Ada yang menyampaikan ide jebakan, mengeritik kebijakan, kemasan bantuan saja mereka persoalkan.
Bahkan ijazah Jokowi yang dua kali jadi wali kota, satu kali jadi gubernur dan dua kali jadi presiden masih di pertanyakan, dibilang gila ya masih pulang kerumah, tolol kok pernah jadi komut, lha ada juga budayawan yang terus berisik mengeritik tapi dirinya sendiri banyak bintik-bintik tak apik. Hik hik.
Pertanyaannya, itu manusia yang merasa dirinya dewa pernah buat apa untuk Indonesia.
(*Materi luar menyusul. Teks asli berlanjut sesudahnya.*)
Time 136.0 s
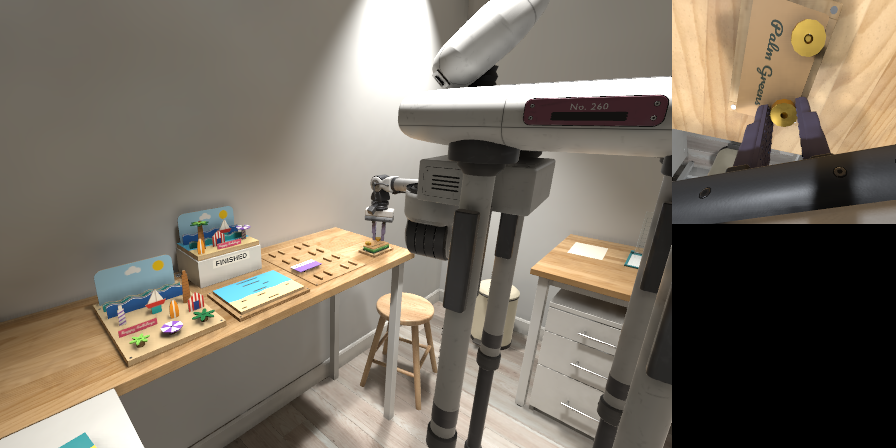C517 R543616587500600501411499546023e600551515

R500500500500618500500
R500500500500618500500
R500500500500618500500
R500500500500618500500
Sekarang lagi ada wabah saja, beras sebutir tak mereka bagi.
Gitu kok nyindir Jokowi.
Kalau mereka punya kaca yang masih bagus mestinya mereka malu berkaca untuk sekedar melihat sorot matanya yang tak pernah jujur pada dirinya.
Jokowi itu sudah seperti sufi, dicaci maki, dia diam, dikasi jabatan dia jalankan amanahnya, kalau dia kemaruk sudah seperti apa hartanya contohnya kan ada, perutnya gendut, bekasnya carut marut.
Coba tanya laporan SPTnya berapa hartanya dan dari mana.
Negeri ini serpihan sorga yg di sayang Tuhan, makanya diberikan utk kita seorang pemimpin yg damai hatinya, tenang tindakannya, proporsional keputusannya.
Andai bukan dia, sudah jadi apa negeri ini.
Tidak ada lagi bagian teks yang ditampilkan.